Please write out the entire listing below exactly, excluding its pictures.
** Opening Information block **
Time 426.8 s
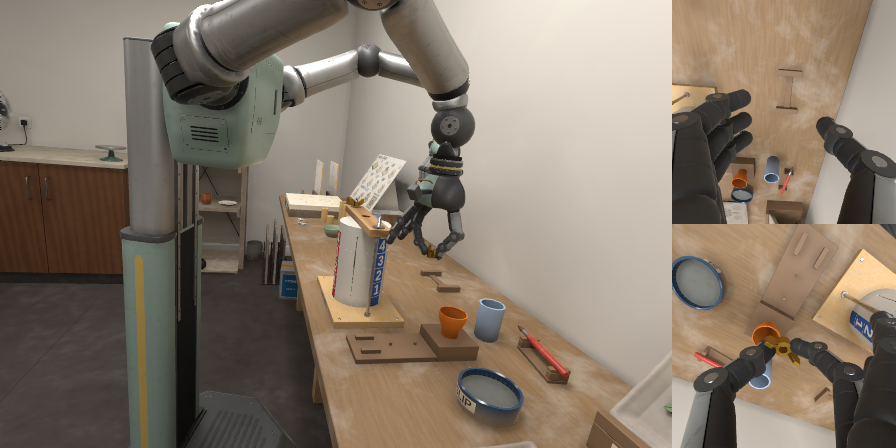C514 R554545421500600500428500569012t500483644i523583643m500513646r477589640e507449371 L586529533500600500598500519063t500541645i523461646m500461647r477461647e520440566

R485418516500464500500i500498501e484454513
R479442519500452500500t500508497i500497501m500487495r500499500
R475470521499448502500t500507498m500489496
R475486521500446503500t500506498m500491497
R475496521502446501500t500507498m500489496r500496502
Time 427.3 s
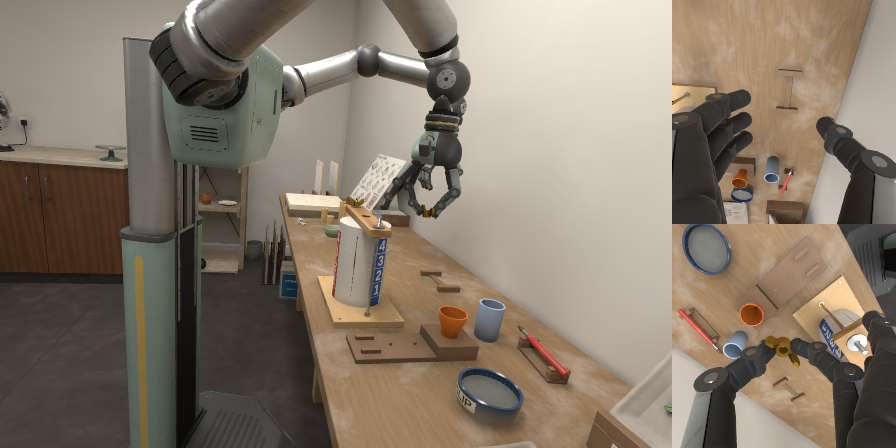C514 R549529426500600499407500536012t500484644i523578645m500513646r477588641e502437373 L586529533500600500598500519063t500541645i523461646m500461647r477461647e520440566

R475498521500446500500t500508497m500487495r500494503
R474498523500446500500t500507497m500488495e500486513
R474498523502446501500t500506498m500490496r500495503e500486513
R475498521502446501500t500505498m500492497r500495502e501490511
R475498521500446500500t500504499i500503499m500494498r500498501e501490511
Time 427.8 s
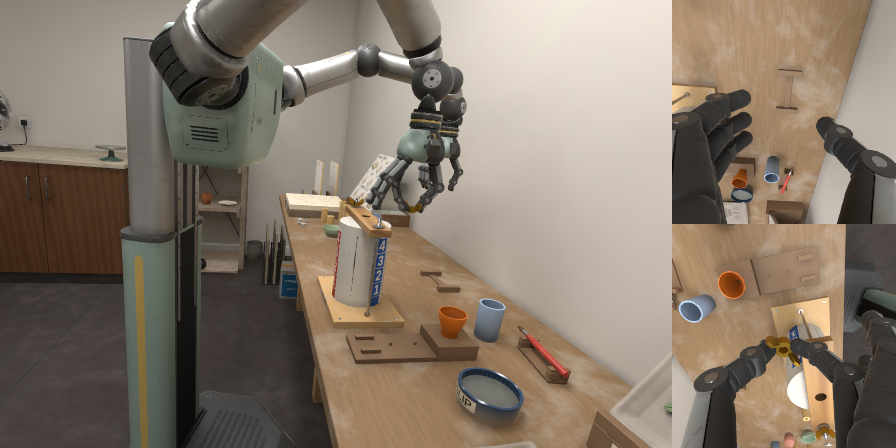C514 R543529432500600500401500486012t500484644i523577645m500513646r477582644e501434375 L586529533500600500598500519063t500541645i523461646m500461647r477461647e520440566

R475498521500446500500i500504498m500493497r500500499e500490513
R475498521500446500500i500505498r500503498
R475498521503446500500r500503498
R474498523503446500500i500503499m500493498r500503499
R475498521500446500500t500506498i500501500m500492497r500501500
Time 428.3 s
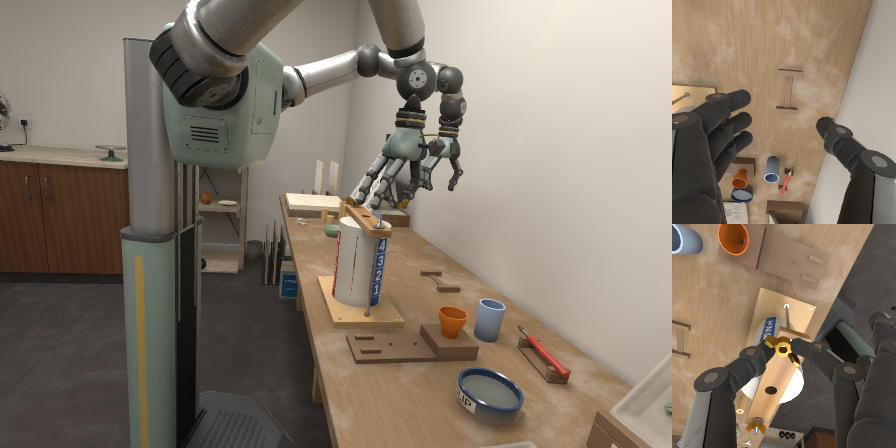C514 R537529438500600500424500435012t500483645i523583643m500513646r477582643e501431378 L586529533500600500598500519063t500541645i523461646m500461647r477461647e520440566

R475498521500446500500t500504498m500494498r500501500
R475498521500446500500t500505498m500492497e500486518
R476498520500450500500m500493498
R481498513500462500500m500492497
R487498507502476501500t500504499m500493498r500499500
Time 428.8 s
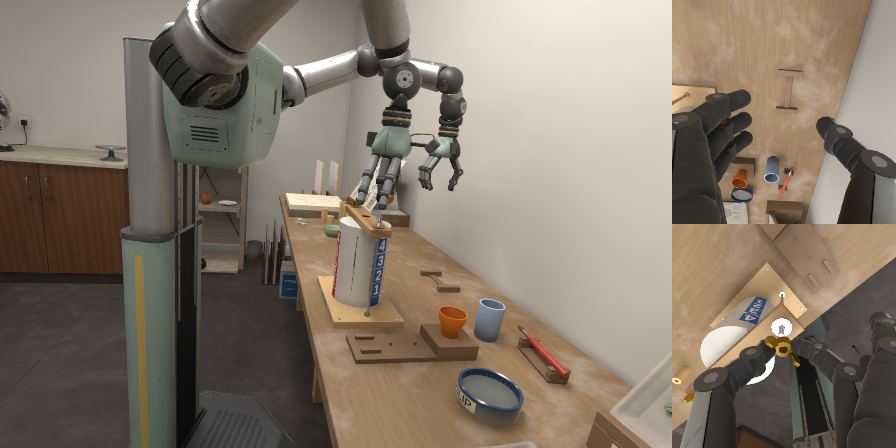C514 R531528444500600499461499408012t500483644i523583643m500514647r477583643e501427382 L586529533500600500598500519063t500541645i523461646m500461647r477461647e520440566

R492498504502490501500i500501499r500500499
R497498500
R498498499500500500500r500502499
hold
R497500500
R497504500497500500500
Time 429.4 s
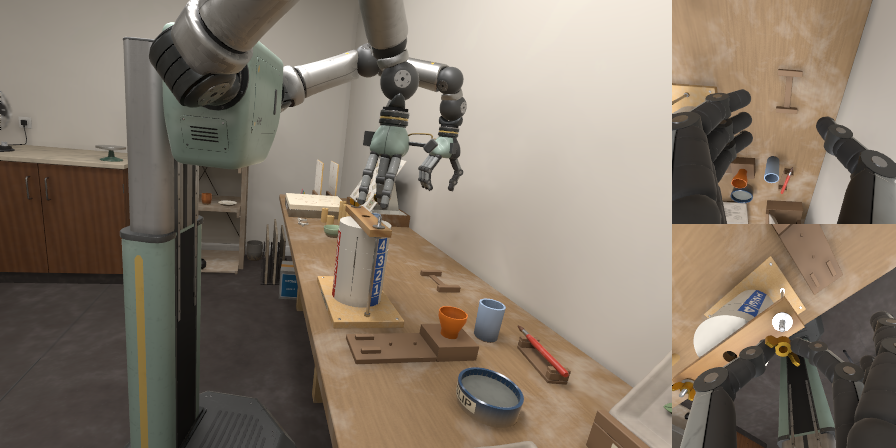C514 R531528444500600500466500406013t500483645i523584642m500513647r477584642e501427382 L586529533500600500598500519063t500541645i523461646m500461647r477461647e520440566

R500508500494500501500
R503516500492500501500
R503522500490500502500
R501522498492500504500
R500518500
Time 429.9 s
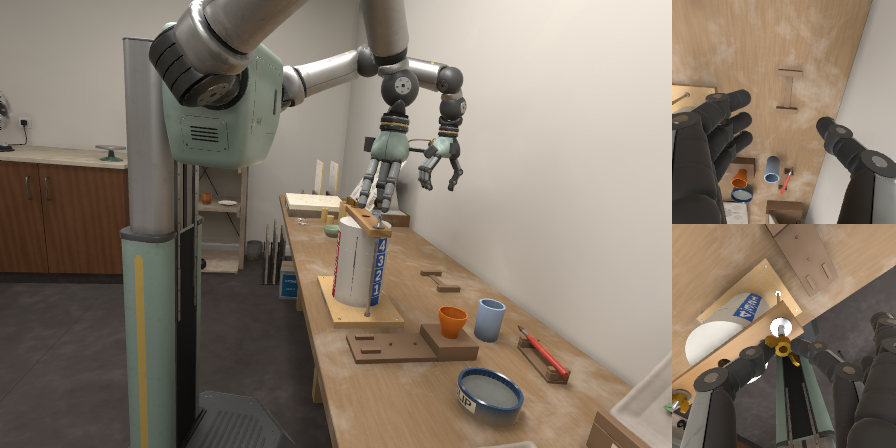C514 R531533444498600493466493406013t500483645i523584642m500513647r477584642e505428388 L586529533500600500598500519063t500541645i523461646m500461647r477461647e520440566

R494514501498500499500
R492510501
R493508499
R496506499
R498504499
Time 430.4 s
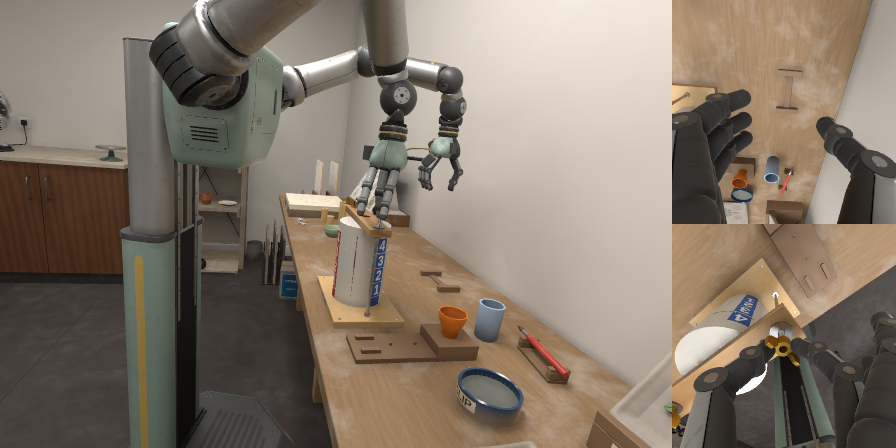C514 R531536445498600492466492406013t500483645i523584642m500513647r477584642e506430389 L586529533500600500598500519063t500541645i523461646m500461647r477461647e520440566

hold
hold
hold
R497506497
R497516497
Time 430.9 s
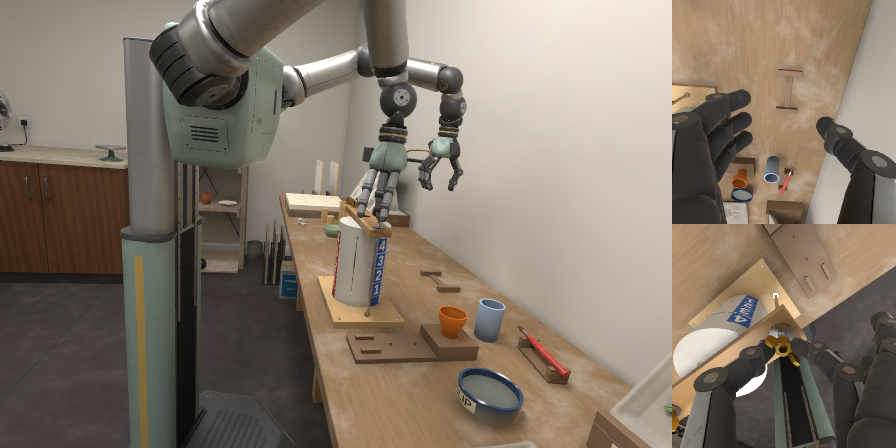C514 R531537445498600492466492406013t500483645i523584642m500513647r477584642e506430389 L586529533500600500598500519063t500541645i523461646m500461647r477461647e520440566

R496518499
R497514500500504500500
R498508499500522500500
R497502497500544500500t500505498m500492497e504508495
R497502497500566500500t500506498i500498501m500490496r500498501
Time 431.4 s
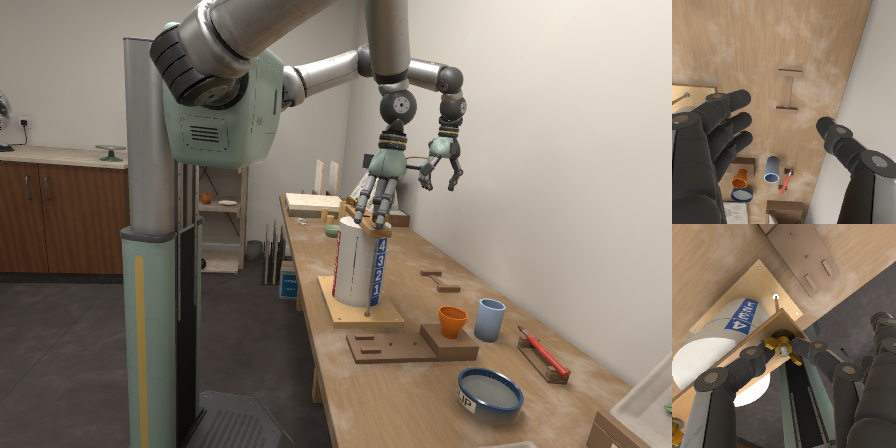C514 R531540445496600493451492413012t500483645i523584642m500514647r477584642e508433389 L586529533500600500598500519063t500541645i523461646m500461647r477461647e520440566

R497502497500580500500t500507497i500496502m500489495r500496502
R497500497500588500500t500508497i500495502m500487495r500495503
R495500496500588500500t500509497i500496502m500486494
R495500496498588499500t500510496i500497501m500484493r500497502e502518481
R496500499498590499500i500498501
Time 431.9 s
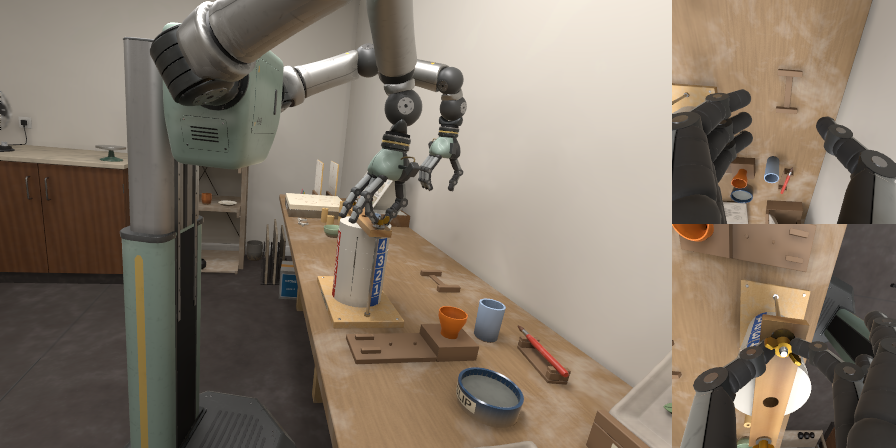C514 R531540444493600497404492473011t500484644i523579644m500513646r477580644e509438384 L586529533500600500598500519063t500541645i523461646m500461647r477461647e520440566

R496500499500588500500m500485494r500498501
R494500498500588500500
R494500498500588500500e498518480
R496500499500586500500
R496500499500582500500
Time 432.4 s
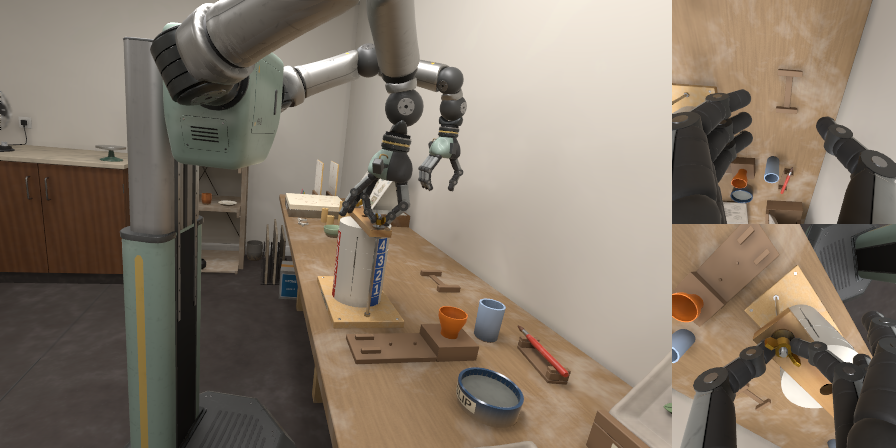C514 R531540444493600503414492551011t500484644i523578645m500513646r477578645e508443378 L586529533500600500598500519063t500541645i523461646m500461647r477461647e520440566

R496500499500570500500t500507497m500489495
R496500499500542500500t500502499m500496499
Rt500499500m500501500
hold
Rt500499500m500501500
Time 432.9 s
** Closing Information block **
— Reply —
Time 426.8 s
C514 R554545421500600500428500569012t500483644i523583643m500513646r477589640e507449371 L586529533500600500598500519063t500541645i523461646m500461647r477461647e520440566

R485418516500464500500i500498501e484454513
R479442519500452500500t500508497i500497501m500487495r500499500
R475470521499448502500t500507498m500489496
R475486521500446503500t500506498m500491497
R475496521502446501500t500507498m500489496r500496502
Time 427.3 s
C514 R549529426500600499407500536012t500484644i523578645m500513646r477588641e502437373 L586529533500600500598500519063t500541645i523461646m500461647r477461647e520440566

R475498521500446500500t500508497m500487495r500494503
R474498523500446500500t500507497m500488495e500486513
R474498523502446501500t500506498m500490496r500495503e500486513
R475498521502446501500t500505498m500492497r500495502e501490511
R475498521500446500500t500504499i500503499m500494498r500498501e501490511
Time 427.8 s
C514 R543529432500600500401500486012t500484644i523577645m500513646r477582644e501434375 L586529533500600500598500519063t500541645i523461646m500461647r477461647e520440566

R475498521500446500500i500504498m500493497r500500499e500490513
R475498521500446500500i500505498r500503498
R475498521503446500500r500503498
R474498523503446500500i500503499m500493498r500503499
R475498521500446500500t500506498i500501500m500492497r500501500
Time 428.3 s
C514 R537529438500600500424500435012t500483645i523583643m500513646r477582643e501431378 L586529533500600500598500519063t500541645i523461646m500461647r477461647e520440566

R475498521500446500500t500504498m500494498r500501500
R475498521500446500500t500505498m500492497e500486518
R476498520500450500500m500493498
R481498513500462500500m500492497
R487498507502476501500t500504499m500493498r500499500
Time 428.8 s
C514 R531528444500600499461499408012t500483644i523583643m500514647r477583643e501427382 L586529533500600500598500519063t500541645i523461646m500461647r477461647e520440566

R492498504502490501500i500501499r500500499
R497498500
R498498499500500500500r500502499
hold
R497500500
R497504500497500500500
Time 429.4 s
C514 R531528444500600500466500406013t500483645i523584642m500513647r477584642e501427382 L586529533500600500598500519063t500541645i523461646m500461647r477461647e520440566

R500508500494500501500
R503516500492500501500
R503522500490500502500
R501522498492500504500
R500518500
Time 429.9 s
C514 R531533444498600493466493406013t500483645i523584642m500513647r477584642e505428388 L586529533500600500598500519063t500541645i523461646m500461647r477461647e520440566

R494514501498500499500
R492510501
R493508499
R496506499
R498504499
Time 430.4 s
C514 R531536445498600492466492406013t500483645i523584642m500513647r477584642e506430389 L586529533500600500598500519063t500541645i523461646m500461647r477461647e520440566

hold
hold
hold
R497506497
R497516497
Time 430.9 s
C514 R531537445498600492466492406013t500483645i523584642m500513647r477584642e506430389 L586529533500600500598500519063t500541645i523461646m500461647r477461647e520440566

R496518499
R497514500500504500500
R498508499500522500500
R497502497500544500500t500505498m500492497e504508495
R497502497500566500500t500506498i500498501m500490496r500498501
Time 431.4 s
C514 R531540445496600493451492413012t500483645i523584642m500514647r477584642e508433389 L586529533500600500598500519063t500541645i523461646m500461647r477461647e520440566

R497502497500580500500t500507497i500496502m500489495r500496502
R497500497500588500500t500508497i500495502m500487495r500495503
R495500496500588500500t500509497i500496502m500486494
R495500496498588499500t500510496i500497501m500484493r500497502e502518481
R496500499498590499500i500498501
Time 431.9 s
C514 R531540444493600497404492473011t500484644i523579644m500513646r477580644e509438384 L586529533500600500598500519063t500541645i523461646m500461647r477461647e520440566

R496500499500588500500m500485494r500498501
R494500498500588500500
R494500498500588500500e498518480
R496500499500586500500
R496500499500582500500
Time 432.4 s
C514 R531540444493600503414492551011t500484644i523578645m500513646r477578645e508443378 L586529533500600500598500519063t500541645i523461646m500461647r477461647e520440566

R496500499500570500500t500507497m500489495
R496500499500542500500t500502499m500496499
Rt500499500m500501500
hold
Rt500499500m500501500
Time 432.9 s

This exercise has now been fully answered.